According to the package insert:
Available data on COMIRNATY administered to pregnant women are insufficient to inform vaccine-associated risks in pregnancy.2
Researchers Call for a Pause on COVID vaccines in Pregnant Women
In April, The New England Journal of Medicine published an article which referenced a study believed to support vaccinating pregnant women against COVID. Many researchers have indicated that the data was used to incorrectly support a positive outcome. The fine print in the footnotes of table four indicate:
Data on pregnancy loss are based on 827 participants in the v-safe pregnancy registry who received an mRNA Covid-19 vaccine (BNT162b2 [Pfizer–BioNTech] or mRNA-1273 [Moderna]) from December 14, 2020, to February 28, 2021, and who reported a completed pregnancy. A total of 700 participants (84.6%) received their first eligible dose in the third trimester. Data on neonatal outcomes are based on 724 live-born infants, including 12 sets of multiples.3
If the study was published in April, we know that many of these live births were vaccinated during their third trimester, or near the very end of the second. This is indicated by the 700 participants listed above. The Table we are referring to is below:
A spontaneous abortion is also known as a miscarriage before 20 weeks. If there are 700 participants who were vaccinated in the third trimester, they wouldn’t qualify to be considered in the number with the possibility to experience a spontaneous abortion; they are post 20 weeks gestation at the time of vaccination. That leaves 127 participants eligible to be considered at the most. The table indicates 104 spontaneous abortions before 20 weeks. 104/127 is 81.8%. That is well outside of the number of anticipated miscarriages of any health agency.

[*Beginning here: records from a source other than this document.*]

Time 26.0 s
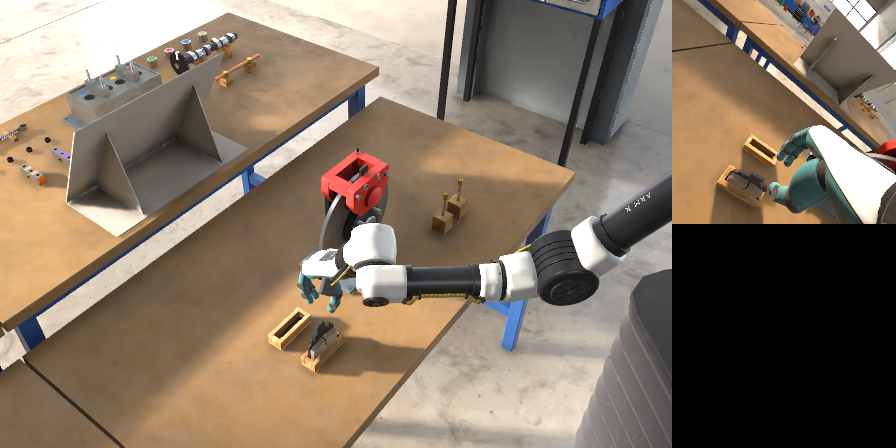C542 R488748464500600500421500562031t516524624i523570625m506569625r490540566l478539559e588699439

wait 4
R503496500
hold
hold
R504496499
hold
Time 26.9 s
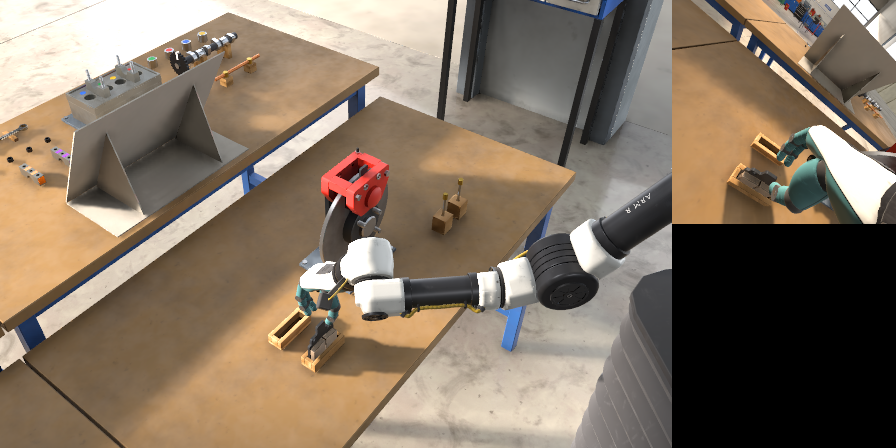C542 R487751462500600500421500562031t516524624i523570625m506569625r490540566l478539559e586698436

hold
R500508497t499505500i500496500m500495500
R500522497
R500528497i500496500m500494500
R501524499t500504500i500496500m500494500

This week, researchers Dr. Aleisha R. Brock and Dr. Simon Thornley commented on this article by publishing their review of the study which raised not just this concern with data manipulation, but others as well. As a result, the New England Journal of Medicine published a correction, however significantly diluted from the robust analysis provided by Brock and Thornley.

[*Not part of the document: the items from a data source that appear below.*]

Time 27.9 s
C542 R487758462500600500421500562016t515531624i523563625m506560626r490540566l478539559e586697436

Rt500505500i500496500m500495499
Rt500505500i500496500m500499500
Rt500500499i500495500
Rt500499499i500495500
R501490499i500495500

Brock and Thornley “question the conclusion of the study”:
“The assumption that exposure in the third trimester cohort is representative of the effect of exposure throughout pregnancy is questionable and ignores past experience with drugs such as thalidomide. Evidence of safety of the product when used in the first and second trimesters cannot be established until these cohorts have been followed to at least the perinatal period or long-term safety determined for any of the babies born to mothers inoculated during pregnancy.”
Dr Thornley continues:
“Since the risk of fatality or severe outcome following COVID-19 infection is generally extremely low for younger people, including those who are pregnant, we caution against the use of the vaccine, given the substantial uncertainty that exists.”